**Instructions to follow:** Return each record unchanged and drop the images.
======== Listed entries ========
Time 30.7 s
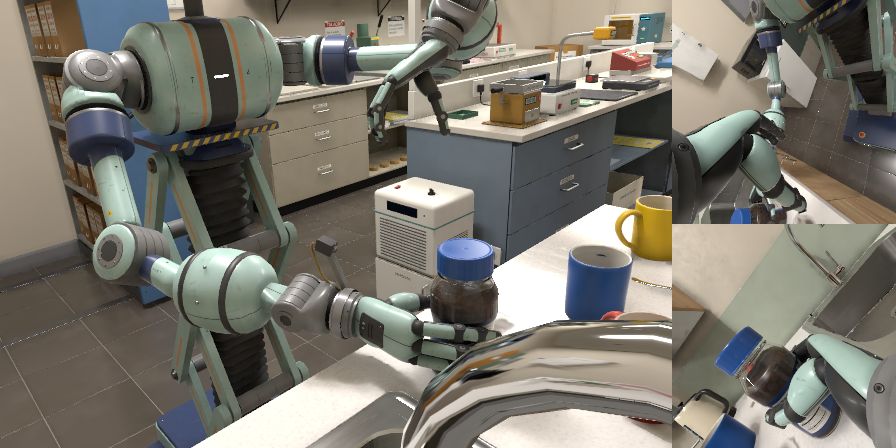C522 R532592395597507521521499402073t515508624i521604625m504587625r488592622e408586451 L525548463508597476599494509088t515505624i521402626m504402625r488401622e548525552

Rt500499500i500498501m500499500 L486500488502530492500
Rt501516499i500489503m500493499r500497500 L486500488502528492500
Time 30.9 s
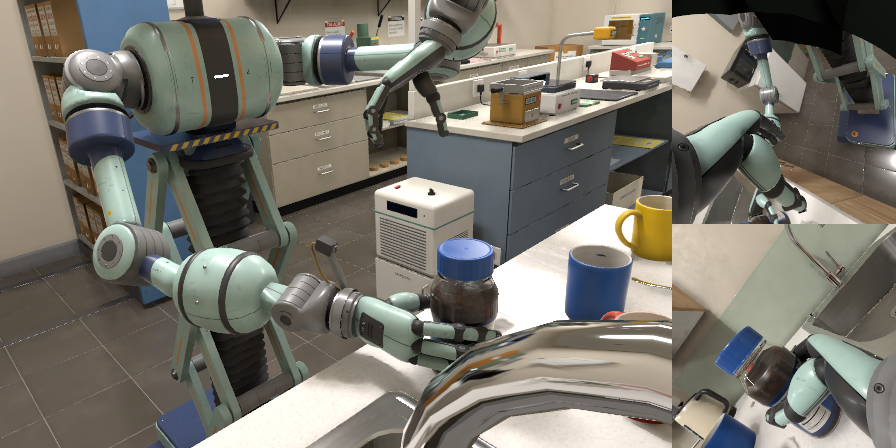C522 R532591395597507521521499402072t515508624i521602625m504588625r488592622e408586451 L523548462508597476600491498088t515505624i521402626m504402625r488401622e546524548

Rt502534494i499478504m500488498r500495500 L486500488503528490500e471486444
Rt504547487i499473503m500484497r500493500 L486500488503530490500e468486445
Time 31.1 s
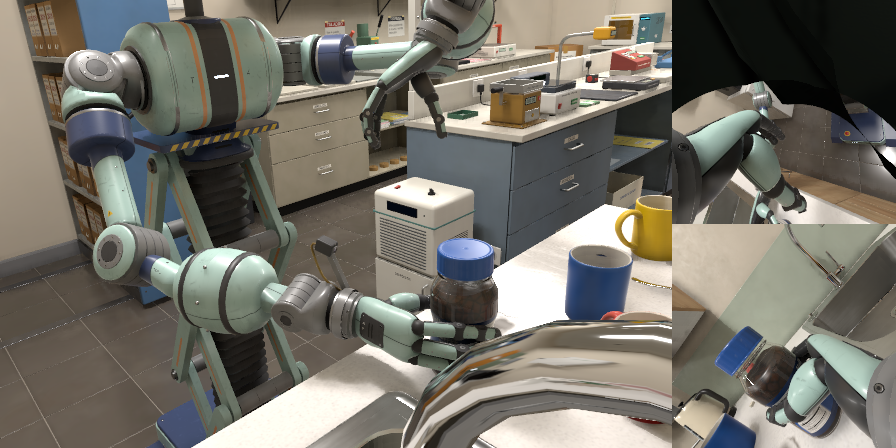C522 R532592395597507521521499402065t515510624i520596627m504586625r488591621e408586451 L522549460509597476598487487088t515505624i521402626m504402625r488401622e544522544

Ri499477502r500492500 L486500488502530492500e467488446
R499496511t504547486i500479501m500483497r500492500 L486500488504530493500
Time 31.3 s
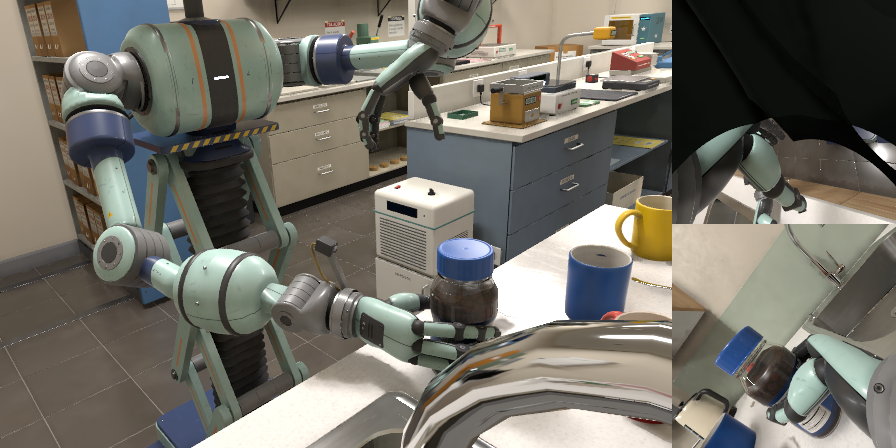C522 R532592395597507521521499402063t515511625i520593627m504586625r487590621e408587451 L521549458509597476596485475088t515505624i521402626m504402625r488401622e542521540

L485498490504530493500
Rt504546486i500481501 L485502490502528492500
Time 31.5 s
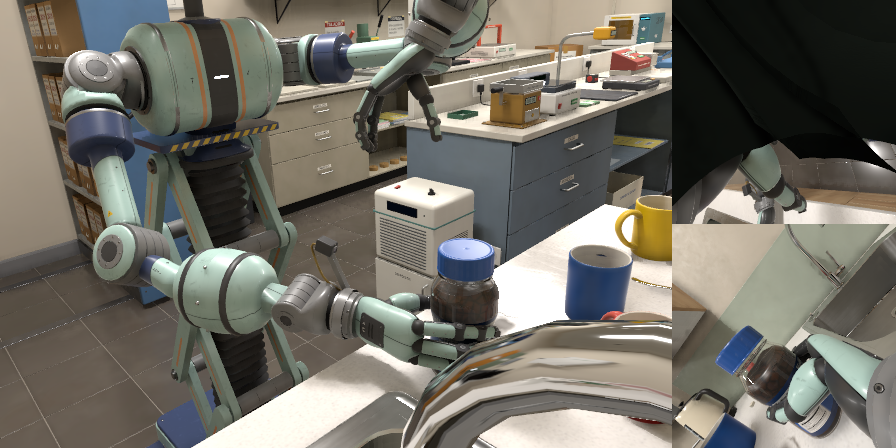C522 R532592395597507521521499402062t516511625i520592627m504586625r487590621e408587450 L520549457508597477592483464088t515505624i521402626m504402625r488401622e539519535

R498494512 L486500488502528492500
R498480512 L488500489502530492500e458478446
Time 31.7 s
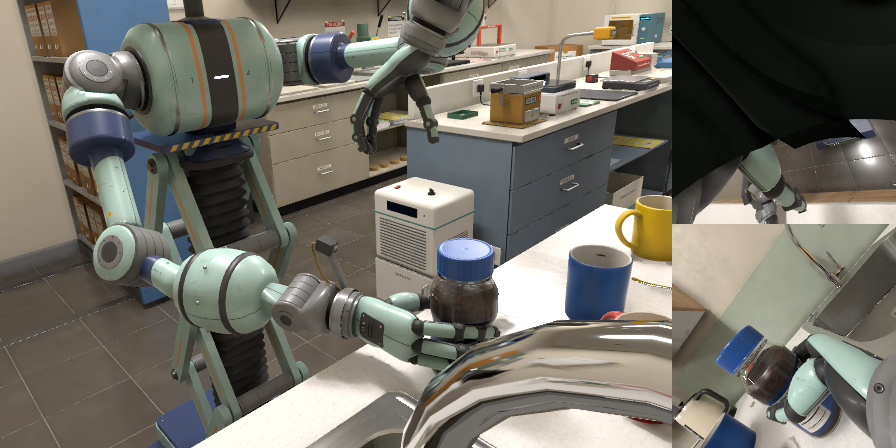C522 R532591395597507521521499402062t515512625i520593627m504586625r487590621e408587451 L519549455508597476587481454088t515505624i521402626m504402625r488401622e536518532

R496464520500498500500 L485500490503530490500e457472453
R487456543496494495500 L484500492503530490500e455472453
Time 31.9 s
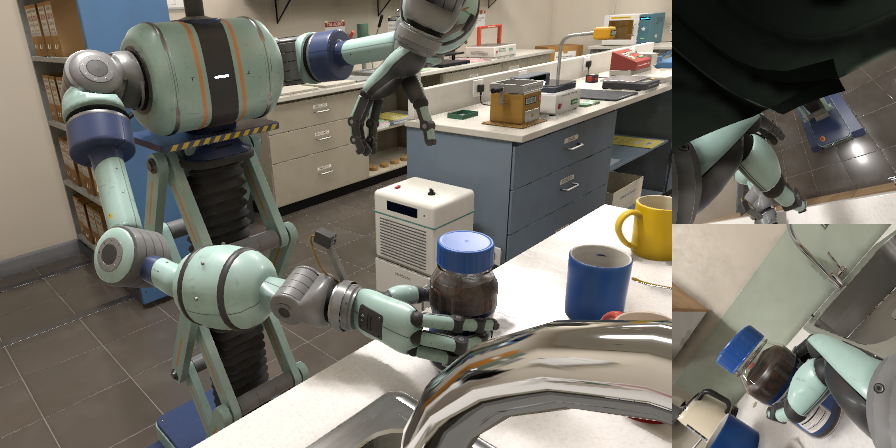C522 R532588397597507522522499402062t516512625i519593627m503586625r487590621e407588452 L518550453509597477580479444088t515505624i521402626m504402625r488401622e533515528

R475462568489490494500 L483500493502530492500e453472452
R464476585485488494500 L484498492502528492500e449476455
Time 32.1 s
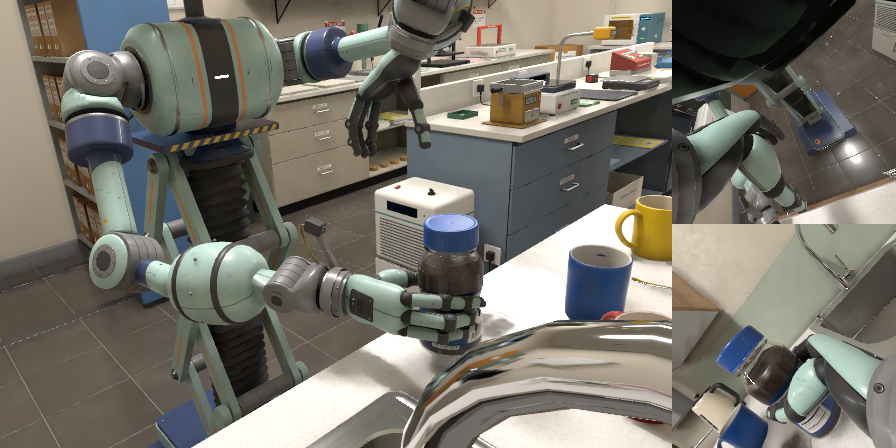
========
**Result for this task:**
Time 30.7 s
C522 R532592395597507521521499402073t515508624i521604625m504587625r488592622e408586451 L525548463508597476599494509088t515505624i521402626m504402625r488401622e548525552

Rt500499500i500498501m500499500 L486500488502530492500
Rt501516499i500489503m500493499r500497500 L486500488502528492500
Time 30.9 s
C522 R532591395597507521521499402072t515508624i521602625m504588625r488592622e408586451 L523548462508597476600491498088t515505624i521402626m504402625r488401622e546524548

Rt502534494i499478504m500488498r500495500 L486500488503528490500e471486444
Rt504547487i499473503m500484497r500493500 L486500488503530490500e468486445
Time 31.1 s
C522 R532592395597507521521499402065t515510624i520596627m504586625r488591621e408586451 L522549460509597476598487487088t515505624i521402626m504402625r488401622e544522544

Ri499477502r500492500 L486500488502530492500e467488446
R499496511t504547486i500479501m500483497r500492500 L486500488504530493500
Time 31.3 s
C522 R532592395597507521521499402063t515511625i520593627m504586625r487590621e408587451 L521549458509597476596485475088t515505624i521402626m504402625r488401622e542521540

L485498490504530493500
Rt504546486i500481501 L485502490502528492500
Time 31.5 s
C522 R532592395597507521521499402062t516511625i520592627m504586625r487590621e408587450 L520549457508597477592483464088t515505624i521402626m504402625r488401622e539519535

R498494512 L486500488502528492500
R498480512 L488500489502530492500e458478446
Time 31.7 s
C522 R532591395597507521521499402062t515512625i520593627m504586625r487590621e408587451 L519549455508597476587481454088t515505624i521402626m504402625r488401622e536518532

R496464520500498500500 L485500490503530490500e457472453
R487456543496494495500 L484500492503530490500e455472453
Time 31.9 s
C522 R532588397597507522522499402062t516512625i519593627m503586625r487590621e407588452 L518550453509597477580479444088t515505624i521402626m504402625r488401622e533515528

R475462568489490494500 L483500493502530492500e453472452
R464476585485488494500 L484498492502528492500e449476455
Time 32.1 s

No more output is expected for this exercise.